This graph says two things to me.:
One advances the hypothesis that I have had for a long time. The second is an explanation for the current long economic doldrums.
In 1974 I started an organization with several other people called the Briarpatch Network. This was a network of hundreds of small hippie startups in a nearly infinite range of businesses. It began as people who came to meet me in a wharf office I had set up shortly after publishing the Seven Laws of Money. Hippies came to me because they knew that I understood finance and that I was sympathetic to their interests. Along with the first coordinator and many subsequent coordinators of the Briarpatch, we built an organization that rapidly reached 600 members and remained at about that size for the next ten years. I would say that our membership was well over 1000 small businesses. Over that period of time there were 5000 to 6000 employees.
It has been my hypothesis that this explosion of small businesses was the source of the very rapid growth of America from the late 1980s until the early 2000's. The hippies learned from me and from each other that the best way to start a business is to cooperate with everyone else in that business and nearby businesses. Cooperation was a very hippie value that gave us nearly 90% success rate for business startups over a five year period. That compared to a 10% success rate among non-hippies businesses.

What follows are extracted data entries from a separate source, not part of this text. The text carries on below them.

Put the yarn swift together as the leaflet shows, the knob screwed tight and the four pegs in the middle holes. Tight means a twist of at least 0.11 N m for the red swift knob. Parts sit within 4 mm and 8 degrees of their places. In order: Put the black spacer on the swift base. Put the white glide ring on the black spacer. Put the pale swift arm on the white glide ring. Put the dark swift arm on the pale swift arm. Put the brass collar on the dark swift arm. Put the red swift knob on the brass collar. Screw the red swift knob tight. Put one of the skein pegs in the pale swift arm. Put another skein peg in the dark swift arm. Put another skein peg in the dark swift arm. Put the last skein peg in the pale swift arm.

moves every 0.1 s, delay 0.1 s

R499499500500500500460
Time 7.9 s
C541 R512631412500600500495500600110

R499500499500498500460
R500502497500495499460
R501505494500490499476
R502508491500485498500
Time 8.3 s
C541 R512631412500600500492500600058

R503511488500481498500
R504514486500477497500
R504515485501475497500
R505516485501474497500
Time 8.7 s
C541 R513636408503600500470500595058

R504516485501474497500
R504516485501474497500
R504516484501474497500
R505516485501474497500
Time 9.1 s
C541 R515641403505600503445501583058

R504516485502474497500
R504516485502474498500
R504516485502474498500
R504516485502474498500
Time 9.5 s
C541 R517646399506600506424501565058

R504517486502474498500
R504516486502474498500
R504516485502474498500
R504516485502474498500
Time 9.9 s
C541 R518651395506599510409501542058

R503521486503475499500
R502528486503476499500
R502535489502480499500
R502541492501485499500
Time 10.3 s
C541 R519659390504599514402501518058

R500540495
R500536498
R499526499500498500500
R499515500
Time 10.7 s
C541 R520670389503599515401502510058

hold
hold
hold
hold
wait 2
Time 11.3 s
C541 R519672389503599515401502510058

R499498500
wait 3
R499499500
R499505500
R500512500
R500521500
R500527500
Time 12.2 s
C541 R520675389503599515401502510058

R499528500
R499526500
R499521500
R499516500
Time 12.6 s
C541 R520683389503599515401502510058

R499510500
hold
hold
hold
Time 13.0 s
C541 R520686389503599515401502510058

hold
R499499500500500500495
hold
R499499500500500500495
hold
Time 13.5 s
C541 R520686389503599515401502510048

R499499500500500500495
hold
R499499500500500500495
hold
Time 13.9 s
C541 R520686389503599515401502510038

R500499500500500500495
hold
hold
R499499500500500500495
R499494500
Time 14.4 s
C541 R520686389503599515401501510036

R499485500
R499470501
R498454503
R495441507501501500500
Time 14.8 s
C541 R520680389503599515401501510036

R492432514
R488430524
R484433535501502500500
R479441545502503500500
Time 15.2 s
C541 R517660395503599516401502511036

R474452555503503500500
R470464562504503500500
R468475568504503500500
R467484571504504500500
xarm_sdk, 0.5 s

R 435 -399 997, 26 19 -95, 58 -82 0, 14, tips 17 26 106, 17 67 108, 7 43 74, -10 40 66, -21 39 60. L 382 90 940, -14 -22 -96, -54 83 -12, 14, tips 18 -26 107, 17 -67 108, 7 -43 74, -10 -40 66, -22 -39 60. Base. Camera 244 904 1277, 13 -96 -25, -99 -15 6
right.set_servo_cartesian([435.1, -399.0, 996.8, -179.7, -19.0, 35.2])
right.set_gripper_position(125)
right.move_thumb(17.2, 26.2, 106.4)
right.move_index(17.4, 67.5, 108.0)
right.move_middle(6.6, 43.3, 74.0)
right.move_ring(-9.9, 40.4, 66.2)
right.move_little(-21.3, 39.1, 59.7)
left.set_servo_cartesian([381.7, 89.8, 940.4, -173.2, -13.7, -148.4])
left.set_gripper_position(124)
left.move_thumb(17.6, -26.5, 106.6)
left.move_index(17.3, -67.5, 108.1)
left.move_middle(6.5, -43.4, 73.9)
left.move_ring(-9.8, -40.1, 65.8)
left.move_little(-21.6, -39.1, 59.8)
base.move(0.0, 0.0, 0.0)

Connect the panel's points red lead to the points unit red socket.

I know that the Briarpatch methodology of cooperation among start-ups worked because I duplicated the pattern in Sweden starting in 1980.
I think this chart in some ways is a reflection of the hippie interest in starting businesses and the Briarpatch success model that was widely imitated.
The second issue is that the hippies maintained a very optimistic view of what they could do in the world and what their impact on the future would be. This led them to start businesses and led them to start innovative, imaginative businesses.
It is my contention that this optimism is necessary for business startups to be abundant and that this business optimism has been on the wane for the past 15 or so years. Partly due to politics, meaning the Democratic Party, and certainly due to local hostility to commerce evident in the mistreatment of Uber and AirB&B as well as the horrible enactment of a rising minimum wage.
If my hypothesis is correct we will not see rapid economic growth again in the U.S. until we see an optimistic pro-business, pro-commerce climate. The kind one finds in Israel.